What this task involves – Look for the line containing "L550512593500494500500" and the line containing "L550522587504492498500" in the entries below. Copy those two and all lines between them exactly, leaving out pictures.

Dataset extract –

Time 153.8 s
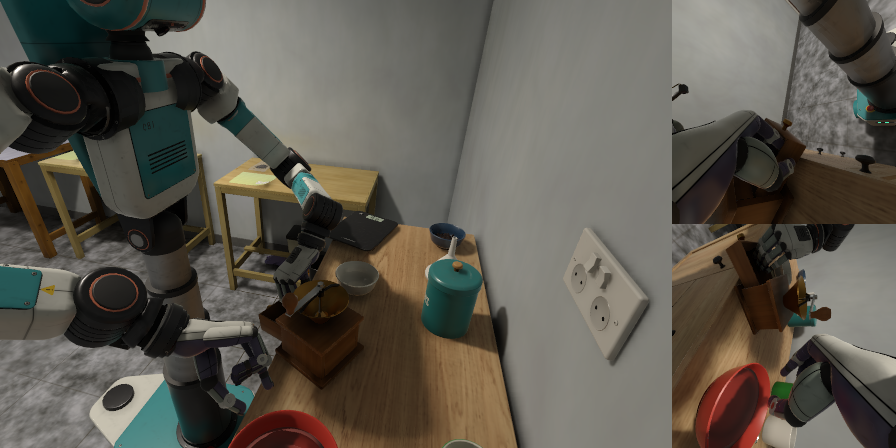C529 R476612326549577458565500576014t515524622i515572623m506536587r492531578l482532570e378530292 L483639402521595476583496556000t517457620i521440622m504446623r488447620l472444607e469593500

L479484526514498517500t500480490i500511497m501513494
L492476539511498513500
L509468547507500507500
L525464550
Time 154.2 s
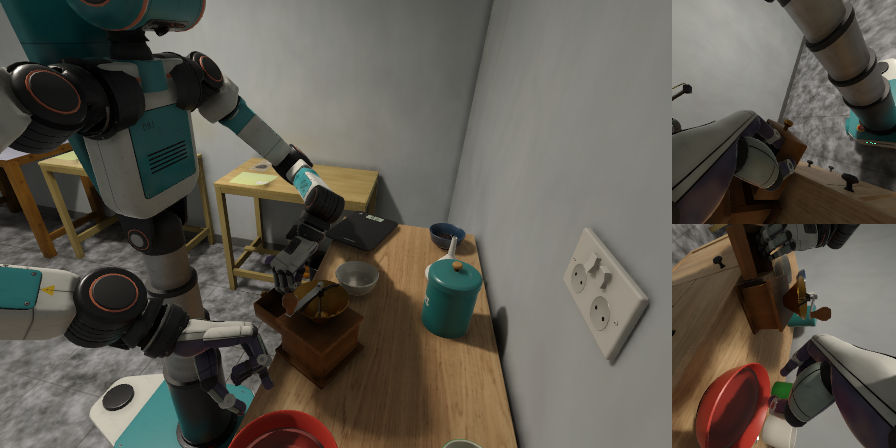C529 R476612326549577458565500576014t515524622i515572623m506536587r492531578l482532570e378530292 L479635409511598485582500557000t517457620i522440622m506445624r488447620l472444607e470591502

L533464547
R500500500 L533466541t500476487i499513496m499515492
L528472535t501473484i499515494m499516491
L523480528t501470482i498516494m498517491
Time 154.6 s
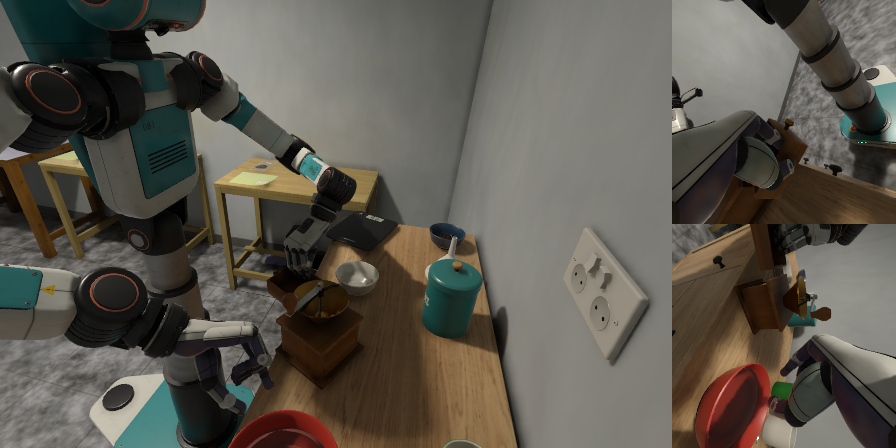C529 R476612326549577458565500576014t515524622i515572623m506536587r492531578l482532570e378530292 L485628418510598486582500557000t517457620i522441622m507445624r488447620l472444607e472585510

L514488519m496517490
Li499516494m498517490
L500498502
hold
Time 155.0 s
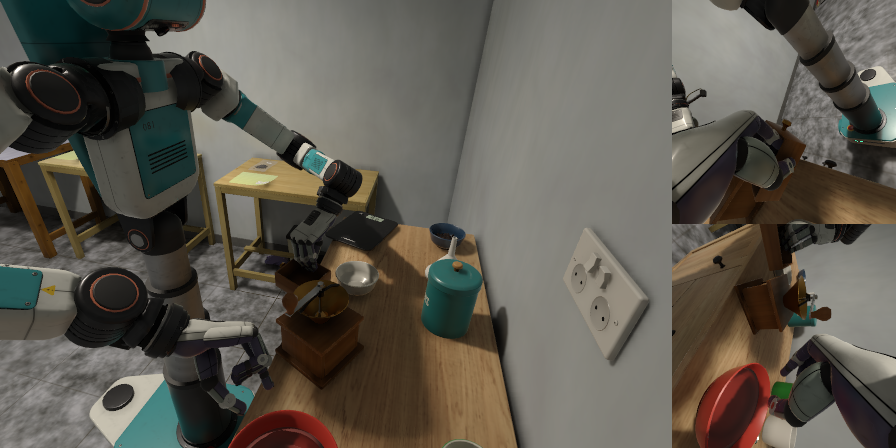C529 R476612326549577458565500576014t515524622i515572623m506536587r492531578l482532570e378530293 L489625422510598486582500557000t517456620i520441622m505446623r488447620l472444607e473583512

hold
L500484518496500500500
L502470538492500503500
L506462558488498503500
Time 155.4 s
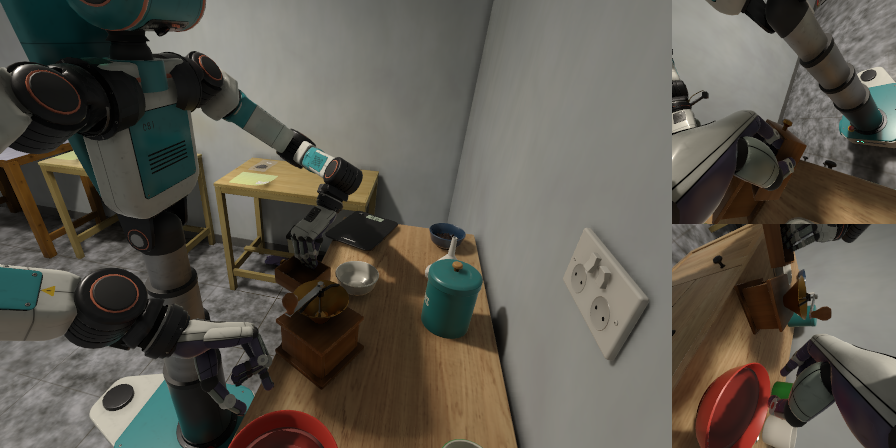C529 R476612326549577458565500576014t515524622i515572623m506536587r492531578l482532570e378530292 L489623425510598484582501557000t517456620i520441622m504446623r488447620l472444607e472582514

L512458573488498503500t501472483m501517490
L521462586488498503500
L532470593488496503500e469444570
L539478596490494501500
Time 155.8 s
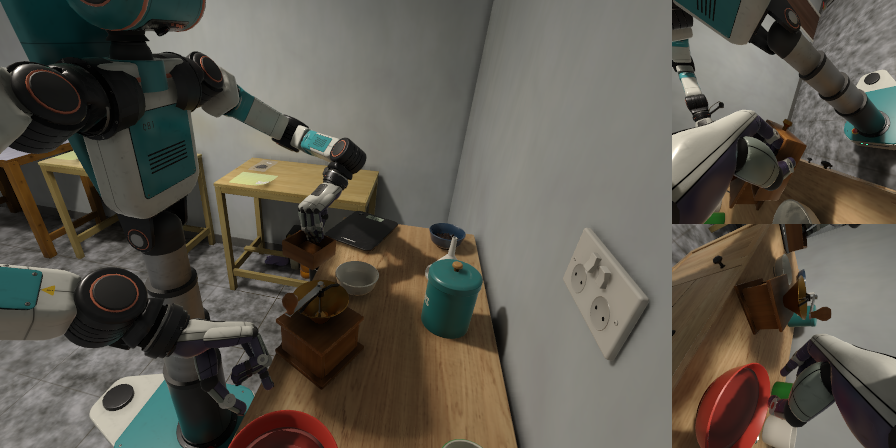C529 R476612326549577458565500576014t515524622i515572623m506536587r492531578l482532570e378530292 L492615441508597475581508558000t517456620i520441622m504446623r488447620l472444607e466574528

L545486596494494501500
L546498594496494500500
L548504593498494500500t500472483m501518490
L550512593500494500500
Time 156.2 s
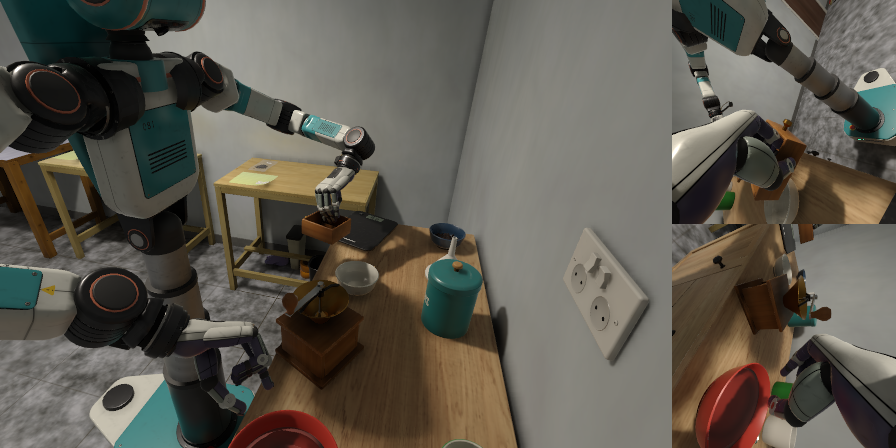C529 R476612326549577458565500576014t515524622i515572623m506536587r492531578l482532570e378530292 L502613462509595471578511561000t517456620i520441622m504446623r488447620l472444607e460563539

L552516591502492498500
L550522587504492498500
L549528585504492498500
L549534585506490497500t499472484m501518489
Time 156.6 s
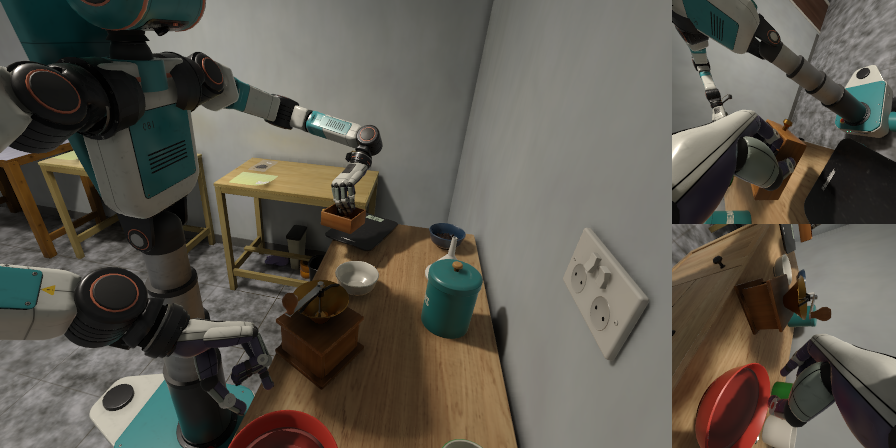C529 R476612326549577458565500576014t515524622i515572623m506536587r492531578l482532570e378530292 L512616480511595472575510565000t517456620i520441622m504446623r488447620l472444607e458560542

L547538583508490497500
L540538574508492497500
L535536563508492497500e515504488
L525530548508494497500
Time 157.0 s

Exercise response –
L550512593500494500500
Time 156.2 s
C529 R476612326549577458565500576014t515524622i515572623m506536587r492531578l482532570e378530292 L502613462509595471578511561000t517456620i520441622m504446623r488447620l472444607e460563539

L552516591502492498500
L550522587504492498500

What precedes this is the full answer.